Die US-Notenbank Fed hat den Leitzins weiter in die Höhe geschraubt und gleichzeitig vor einer sich eintrübenden Konjunktur im neuen Jahr gewarnt. Das kommt bei den Börsianern nicht gut an. Vor allem Technologiewerte stehen unter Druck. Die Siltronic-Aktie markiert ähnlich wie viele Wettbewerber ein neues Jahrestief.

Siltronic zählt im laufenden Jahr zu den größten Verlierern auf dem heimischen Kurszettel. Zuletzt arbeitete die Aktie an einer Stabilisierung. Gestern rutschte der Kurts dann aber im Sog der schwachen Micron-Zahlen unter die wichtige Unterstützung bei 70 Euro. Heute geht es für die Papiere des Waferherstellers im schwachen Marktumfeld erneut weiter nach unten.

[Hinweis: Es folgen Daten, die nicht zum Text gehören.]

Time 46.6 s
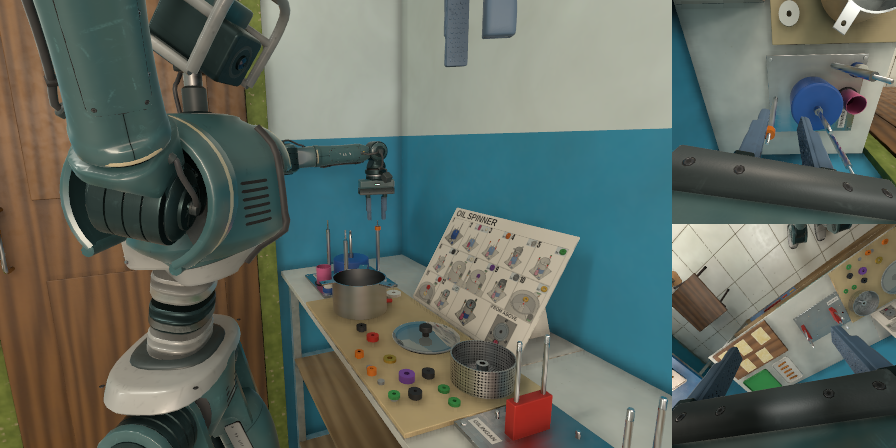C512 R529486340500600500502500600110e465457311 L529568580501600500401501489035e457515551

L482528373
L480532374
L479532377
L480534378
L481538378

Eine Übertreibung? Geht es nach Siltronic Finanzchef Rainer Irle, ist der Münchner Konzern weiter auf Kurs. Seinen Aussagen zufolge ist die Nachfrage nach Wafern weiter auf einem hohen Niveau. In Sachen Preisentwicklung zeigte sich der Vorstand ebenfalls weiter zuversichtlich.

Die Aussichten bei Siltronic sind also nicht so schlecht, wie es der Kursverlauf zuletzt aufzeigt. DER AKTIONÄR hält daher an seinem Fazit fest: Liegt der Finanzvorstand mit seiner Einschätzung nicht komplett daneben, dann sollte die mit einem KGV von 5 günstig bewertete Aktie bei einer überfälligen Gegenbewegung von DAX und Co – ähnlich wie Aixtron – zu den Leadern gehören. In einem ersten Schritt muss dazu zunächst die 70-Euro-Marke überwunden werden. Als nächstes Ziel wartet dann weiter die 90-Euro-Marke.

Hinweis nach §34 WPHG zur Begründung möglicher Interessenkonflikte: Aktien oder Derivate, die in diesem Artikel besprochen / genannt werden, befinden sich im "Real-Depot" von DER AKTIONÄR.